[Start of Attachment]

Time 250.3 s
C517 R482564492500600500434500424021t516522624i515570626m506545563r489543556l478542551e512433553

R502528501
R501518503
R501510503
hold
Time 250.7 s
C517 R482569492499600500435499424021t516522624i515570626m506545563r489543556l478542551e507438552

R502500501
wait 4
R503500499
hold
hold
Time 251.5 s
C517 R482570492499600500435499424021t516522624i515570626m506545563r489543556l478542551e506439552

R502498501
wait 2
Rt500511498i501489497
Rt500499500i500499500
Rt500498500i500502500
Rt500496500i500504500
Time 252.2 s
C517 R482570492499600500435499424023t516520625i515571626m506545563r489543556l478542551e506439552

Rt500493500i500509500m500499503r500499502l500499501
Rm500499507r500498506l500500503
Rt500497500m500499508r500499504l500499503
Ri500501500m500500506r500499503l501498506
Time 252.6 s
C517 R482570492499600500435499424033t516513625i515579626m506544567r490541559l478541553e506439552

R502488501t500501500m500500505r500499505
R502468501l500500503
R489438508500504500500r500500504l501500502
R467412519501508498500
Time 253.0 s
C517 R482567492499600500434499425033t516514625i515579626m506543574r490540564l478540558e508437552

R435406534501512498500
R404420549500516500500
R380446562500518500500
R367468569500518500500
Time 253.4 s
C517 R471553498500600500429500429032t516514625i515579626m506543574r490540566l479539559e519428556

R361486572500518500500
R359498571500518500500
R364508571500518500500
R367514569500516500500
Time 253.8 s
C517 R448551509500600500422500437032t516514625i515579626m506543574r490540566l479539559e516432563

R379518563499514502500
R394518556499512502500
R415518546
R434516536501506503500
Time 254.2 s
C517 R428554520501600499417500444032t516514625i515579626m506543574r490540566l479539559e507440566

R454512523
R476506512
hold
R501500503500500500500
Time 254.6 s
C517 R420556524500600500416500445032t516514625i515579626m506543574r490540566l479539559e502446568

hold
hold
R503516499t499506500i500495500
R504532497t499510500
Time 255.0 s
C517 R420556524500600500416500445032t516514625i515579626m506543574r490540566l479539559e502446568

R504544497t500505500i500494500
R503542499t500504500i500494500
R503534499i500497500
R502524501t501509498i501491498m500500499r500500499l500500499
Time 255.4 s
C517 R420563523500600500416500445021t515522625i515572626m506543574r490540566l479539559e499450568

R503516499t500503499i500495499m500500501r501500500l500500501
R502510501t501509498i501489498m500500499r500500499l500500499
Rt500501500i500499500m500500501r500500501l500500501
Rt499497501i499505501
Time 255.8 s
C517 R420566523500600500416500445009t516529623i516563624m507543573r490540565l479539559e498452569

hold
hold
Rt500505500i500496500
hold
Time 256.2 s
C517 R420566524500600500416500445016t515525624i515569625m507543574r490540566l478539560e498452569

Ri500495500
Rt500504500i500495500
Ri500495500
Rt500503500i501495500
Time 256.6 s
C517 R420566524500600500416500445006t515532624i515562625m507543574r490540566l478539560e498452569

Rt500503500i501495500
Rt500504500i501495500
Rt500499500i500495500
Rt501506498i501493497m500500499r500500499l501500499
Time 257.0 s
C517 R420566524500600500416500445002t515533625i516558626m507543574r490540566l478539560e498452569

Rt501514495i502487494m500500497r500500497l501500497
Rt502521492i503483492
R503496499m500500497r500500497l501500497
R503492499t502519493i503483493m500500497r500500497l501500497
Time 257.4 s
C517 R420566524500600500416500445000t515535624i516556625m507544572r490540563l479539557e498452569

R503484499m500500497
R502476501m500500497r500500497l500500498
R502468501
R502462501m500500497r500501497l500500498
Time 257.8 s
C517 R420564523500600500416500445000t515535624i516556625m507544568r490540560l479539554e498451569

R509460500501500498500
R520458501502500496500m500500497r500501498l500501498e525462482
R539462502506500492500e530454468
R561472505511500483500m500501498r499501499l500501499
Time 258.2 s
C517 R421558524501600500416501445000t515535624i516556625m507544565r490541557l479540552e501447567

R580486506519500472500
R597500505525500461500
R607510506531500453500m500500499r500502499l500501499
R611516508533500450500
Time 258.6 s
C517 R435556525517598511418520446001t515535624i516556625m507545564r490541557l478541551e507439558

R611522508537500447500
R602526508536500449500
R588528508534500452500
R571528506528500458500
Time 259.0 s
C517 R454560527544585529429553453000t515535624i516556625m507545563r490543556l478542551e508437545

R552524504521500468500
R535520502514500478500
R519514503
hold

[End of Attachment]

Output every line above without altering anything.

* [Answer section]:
Time 250.3 s
C517 R482564492500600500434500424021t516522624i515570626m506545563r489543556l478542551e512433553

R502528501
R501518503
R501510503
hold
Time 250.7 s
C517 R482569492499600500435499424021t516522624i515570626m506545563r489543556l478542551e507438552

R502500501
wait 4
R503500499
hold
hold
Time 251.5 s
C517 R482570492499600500435499424021t516522624i515570626m506545563r489543556l478542551e506439552

R502498501
wait 2
Rt500511498i501489497
Rt500499500i500499500
Rt500498500i500502500
Rt500496500i500504500
Time 252.2 s
C517 R482570492499600500435499424023t516520625i515571626m506545563r489543556l478542551e506439552

Rt500493500i500509500m500499503r500499502l500499501
Rm500499507r500498506l500500503
Rt500497500m500499508r500499504l500499503
Ri500501500m500500506r500499503l501498506
Time 252.6 s
C517 R482570492499600500435499424033t516513625i515579626m506544567r490541559l478541553e506439552

R502488501t500501500m500500505r500499505
R502468501l500500503
R489438508500504500500r500500504l501500502
R467412519501508498500
Time 253.0 s
C517 R482567492499600500434499425033t516514625i515579626m506543574r490540564l478540558e508437552

R435406534501512498500
R404420549500516500500
R380446562500518500500
R367468569500518500500
Time 253.4 s
C517 R471553498500600500429500429032t516514625i515579626m506543574r490540566l479539559e519428556

R361486572500518500500
R359498571500518500500
R364508571500518500500
R367514569500516500500
Time 253.8 s
C517 R448551509500600500422500437032t516514625i515579626m506543574r490540566l479539559e516432563

R379518563499514502500
R394518556499512502500
R415518546
R434516536501506503500
Time 254.2 s
C517 R428554520501600499417500444032t516514625i515579626m506543574r490540566l479539559e507440566

R454512523
R476506512
hold
R501500503500500500500
Time 254.6 s
C517 R420556524500600500416500445032t516514625i515579626m506543574r490540566l479539559e502446568

hold
hold
R503516499t499506500i500495500
R504532497t499510500
Time 255.0 s
C517 R420556524500600500416500445032t516514625i515579626m506543574r490540566l479539559e502446568

R504544497t500505500i500494500
R503542499t500504500i500494500
R503534499i500497500
R502524501t501509498i501491498m500500499r500500499l500500499
Time 255.4 s
C517 R420563523500600500416500445021t515522625i515572626m506543574r490540566l479539559e499450568

R503516499t500503499i500495499m500500501r501500500l500500501
R502510501t501509498i501489498m500500499r500500499l500500499
Rt500501500i500499500m500500501r500500501l500500501
Rt499497501i499505501
Time 255.8 s
C517 R420566523500600500416500445009t516529623i516563624m507543573r490540565l479539559e498452569

hold
hold
Rt500505500i500496500
hold
Time 256.2 s
C517 R420566524500600500416500445016t515525624i515569625m507543574r490540566l478539560e498452569

Ri500495500
Rt500504500i500495500
Ri500495500
Rt500503500i501495500
Time 256.6 s
C517 R420566524500600500416500445006t515532624i515562625m507543574r490540566l478539560e498452569

Rt500503500i501495500
Rt500504500i501495500
Rt500499500i500495500
Rt501506498i501493497m500500499r500500499l501500499
Time 257.0 s
C517 R420566524500600500416500445002t515533625i516558626m507543574r490540566l478539560e498452569

Rt501514495i502487494m500500497r500500497l501500497
Rt502521492i503483492
R503496499m500500497r500500497l501500497
R503492499t502519493i503483493m500500497r500500497l501500497
Time 257.4 s
C517 R420566524500600500416500445000t515535624i516556625m507544572r490540563l479539557e498452569

R503484499m500500497
R502476501m500500497r500500497l500500498
R502468501
R502462501m500500497r500501497l500500498
Time 257.8 s
C517 R420564523500600500416500445000t515535624i516556625m507544568r490540560l479539554e498451569

R509460500501500498500
R520458501502500496500m500500497r500501498l500501498e525462482
R539462502506500492500e530454468
R561472505511500483500m500501498r499501499l500501499
Time 258.2 s
C517 R421558524501600500416501445000t515535624i516556625m507544565r490541557l479540552e501447567

R580486506519500472500
R597500505525500461500
R607510506531500453500m500500499r500502499l500501499
R611516508533500450500
Time 258.6 s
C517 R435556525517598511418520446001t515535624i516556625m507545564r490541557l478541551e507439558

R611522508537500447500
R602526508536500449500
R588528508534500452500
R571528506528500458500
Time 259.0 s
C517 R454560527544585529429553453000t515535624i516556625m507545563r490543556l478542551e508437545

R552524504521500468500
R535520502514500478500
R519514503
hold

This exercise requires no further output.